Re: Gradle Task Configuration Avoidance

2022-12-08 Thread Luke Cwik via dev
I have found the Gradle build reports very useful to enumerate deprecations
and an easier thing to look at over the command line output.

On Thu, Dec 8, 2022 at 8:26 AM Damon Douglas via dev 
wrote:

> Thank you, Kerry, for your kind and encouraging words!
>
> Kenn, I wondered as well whether there exist proactive options.  I know
> that gradle will warn of soon-to-be deprecated syntax in the build.gradle
> files when executing gradle tasks on the command-line.  Perhaps we can
> start there.  Not to sound cliche, but with any process improvement,
> awareness is the first step.
>
> On Mon, Dec 5, 2022 at 3:54 PM Kenneth Knowles  wrote:
>
>> Nice!
>>
>> I believe at some point in the past we made a pass to try to convert our
>> stuff to this model. I wonder if we can prevent it proactively somehow,
>> like disabling the legacy way of creating tasks or something.
>>
>> Kenn
>>
>> On Mon, Dec 5, 2022 at 6:25 AM Kerry Donny-Clark via dev <
>> dev@beam.apache.org> wrote:
>>
>>> Thanks Damon! I really appreciate how clear your emails are here.
>>> Instead of my usual feeling of "I don't quite understand, and don't have
>>> time to get context" I can read all the context in the mail.
>>> This error message had confused me, so I really appreciate the cleanup
>>> and explanation.
>>>
>>> On Fri, Dec 2, 2022, 7:28 PM Damon Douglas via dev 
>>> wrote:
>>>
 Hello Everyone,

 *If you are new to Beam and coming from non-Java language conventions,
 it is likely you are new to gradle.  At the end of this email is a list of
 definitions and references to help understand this email.*

 *Short Version (For those who know gradle)*:
 A pull request [1] may fix the continual error message "Error: Backend
 initialization required, please run "terraform init"".  The PR applies Task
 Configuration Avoidance [2] by applying changes to a few tasks from
 tasks(String) to tasks.register(String).

 *Long Version (For those who are not as familiar with gradle)*:

 I write this not as an expert but as someone still learning.  Gradle
 [3] is the software we use in the Beam repository to automate many needed
 tasks associated with building and testing code.  It is typically used in
 Java projects but can be extended for other purposes.  We store code
 related to our Beam Playground [4] that also uses gradle though it is not
 mainly a Java project.  The unit of work for Gradle is what is called a
 task.  To run a task you open a terminal and type "./gradlew
 nameOfMyTask".  There are two main ways to create a custom task in our
 build.gradle files.  One is writing task("doSomething") and the other is
 tasks.register("doSomethingElse").  According to [2], the recommendation is
 to use the tasks.register("doSomething").  This avoids executing other work
 (configuration but don't worry about it for now) until one runs the
 doSomething task or another task we are running depends on it.

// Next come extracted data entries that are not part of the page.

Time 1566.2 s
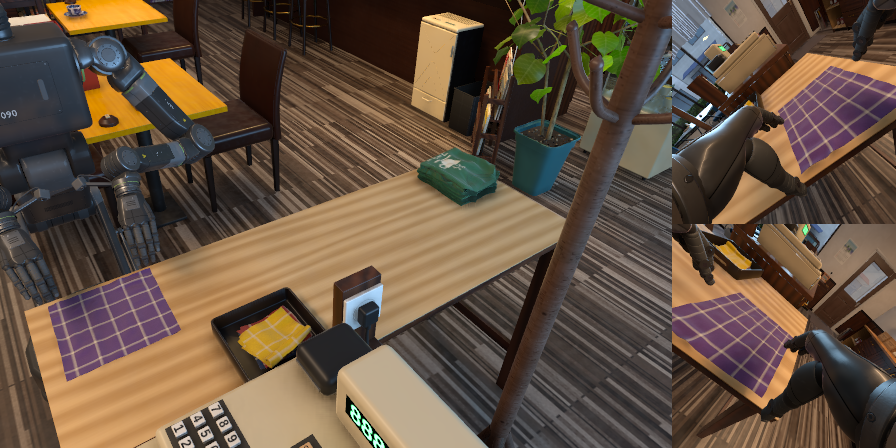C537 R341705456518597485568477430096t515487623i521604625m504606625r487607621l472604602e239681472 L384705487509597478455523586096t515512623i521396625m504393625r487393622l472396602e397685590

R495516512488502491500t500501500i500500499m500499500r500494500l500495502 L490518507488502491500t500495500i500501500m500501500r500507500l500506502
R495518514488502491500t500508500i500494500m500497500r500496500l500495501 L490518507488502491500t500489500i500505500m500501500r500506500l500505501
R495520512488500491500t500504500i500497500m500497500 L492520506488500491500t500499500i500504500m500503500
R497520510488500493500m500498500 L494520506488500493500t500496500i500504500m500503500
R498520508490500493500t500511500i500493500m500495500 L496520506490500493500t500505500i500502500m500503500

 So why were we seeing this "Error: Backend initialization required"
 message all the time?  The reason is that tasks were configured as
 task("doSomething").  All I had to do was change this to
 tasks.register("doSomething") and it removed the message.

 *Definitions/References*

 1. https://github.com/apache/beam/pull/24509
 2.
 https://docs.gradle.org/current/userguide/task_configuration_avoidance.html
 3. https://docs.gradle.org/current/userguide/what_is_gradle.html
 4. https://play.beam.apache.org/

 *Suggested Learning Path To Understand This Email*
 1.
 https://docs.gradle.org/current/samples/sample_building_java_libraries.html
 2. https://docs.gradle.org/current/userguide/build_lifecycle.html
 3. https://docs.gradle.org/current/userguide/tutorial_using_tasks.html
 4.
 https://docs.gradle.org/current/userguide/task_configuration_avoidance.html

 Best,

 Damon




Re: Gradle Task Configuration Avoidance

2022-12-08 Thread Damon Douglas via dev
Thank you, Kerry, for your kind and encouraging words!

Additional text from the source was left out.